I have a problem with ajax, I'm trying to learn it but he doesn't want me :)
So this is my code:
<script>
$('._givePP').on('click', () => {
swal.mixin({
input: 'text',
confirmButtonText: 'Next →',
showCancelButton: true,
progressSteps: ['1', '2']
}).queue([
{
title: 'Question 1',
text: 'Chaining swal2 modals is easy'
},
{
title: 'Question 2',
text: 'bla bla 2'
}
]).then((result) => {
if (result.value) {
$.ajax({
_dapepe: true,
url: '<?php echo Config::$data->url;?>action/profile',
type: 'POST',
success: (e) => {
e = JSON.parse(e);
swal({
title: e.title,
text: e.message,
type: e.type
});
}
});
}
})
});
</script>
And this is the php code:
<?php
if(isset($_POST['_dapepe'])) {
return print_r(json_encode(array('title' => 'Success','text' => 'gg','type' =>'success')));
}
?>
All I'm trying to get is a simple gg text so I know it's reading the php file but I don't get the gg message.. Does anyone know what's wrong or why it doesn't read the text?

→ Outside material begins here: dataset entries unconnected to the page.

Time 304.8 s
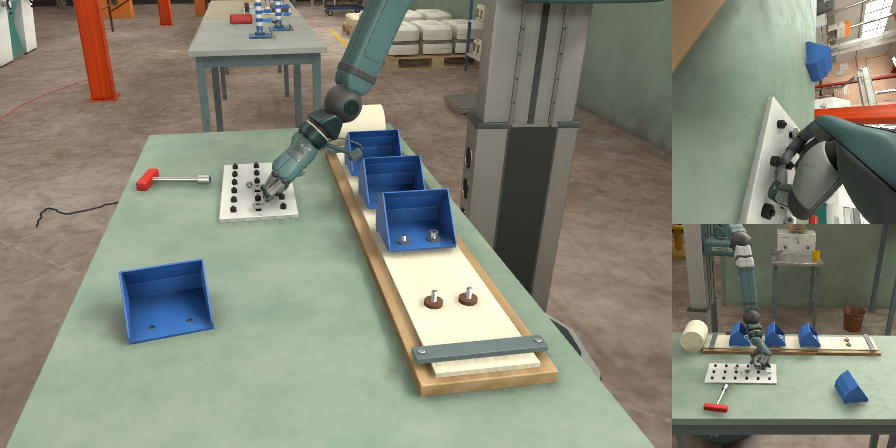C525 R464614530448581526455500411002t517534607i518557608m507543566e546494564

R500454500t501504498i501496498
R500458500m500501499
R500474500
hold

BTW, I verified the url it's working.
Your ajax call doesn't send any data to the server, so it the line if(isset($_POST['_dapepe'])) will never be true. This in turn will mean that your PHP code never returns any data, and therefore your JS "success" code will crash because it tries to access data which doesn't exist. You probably have errors or warnings in your browser's console relating to this, although you didn't mention them.
In the $.ajax options, instead of
_dapepe: true,
you need to write
data: { _dapepe: true },
The way you've written it, jQuery doesn't know that you intended _dapepe to be a data field, it just sees it as an option it doesn't recognise, and therefore ignores it. You need to put it inside the data option, so jQuery knows what to do with it.

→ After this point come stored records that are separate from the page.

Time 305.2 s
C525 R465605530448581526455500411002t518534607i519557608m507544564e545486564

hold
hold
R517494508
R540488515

http://api.jquery.com/jquery.ajax/ documents all the valid options you can supply to the $.ajax() method.
I also recommend these things in your PHP:
1) return print_r is a mistake and won't work. print_r dumps its data direct to the output, unless you set a separate flag as the second argument to it (see http://php.net/manual/en/function.print-r.php)

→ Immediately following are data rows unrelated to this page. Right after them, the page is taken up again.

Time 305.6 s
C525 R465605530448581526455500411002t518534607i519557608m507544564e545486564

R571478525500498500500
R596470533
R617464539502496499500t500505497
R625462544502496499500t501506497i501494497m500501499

2) Use echo instead of print_r - print_r is meant to be a debugging tool. Depending on the kind of data you're returning it might sometimes print characters which aren't actually part of your variable data (e.g. https://eval.in/1040578). It's probably safe in the case of json_encode() but don't get into the habit of using it.
2) It would be better if your code always returned something, even if it's an empty object. The JavaScript can crash sometimes if there's simply no response data at all.
With that in mind, I would suggest changing the PHP to:
<?php
$array = array();
if(isset($_POST['_dapepe'])) {
$array = array('title' => 'Success','text' => 'gg','type' =>'success');
}
echo json_encode($array, JSON_FORCE_OBJECT);
?>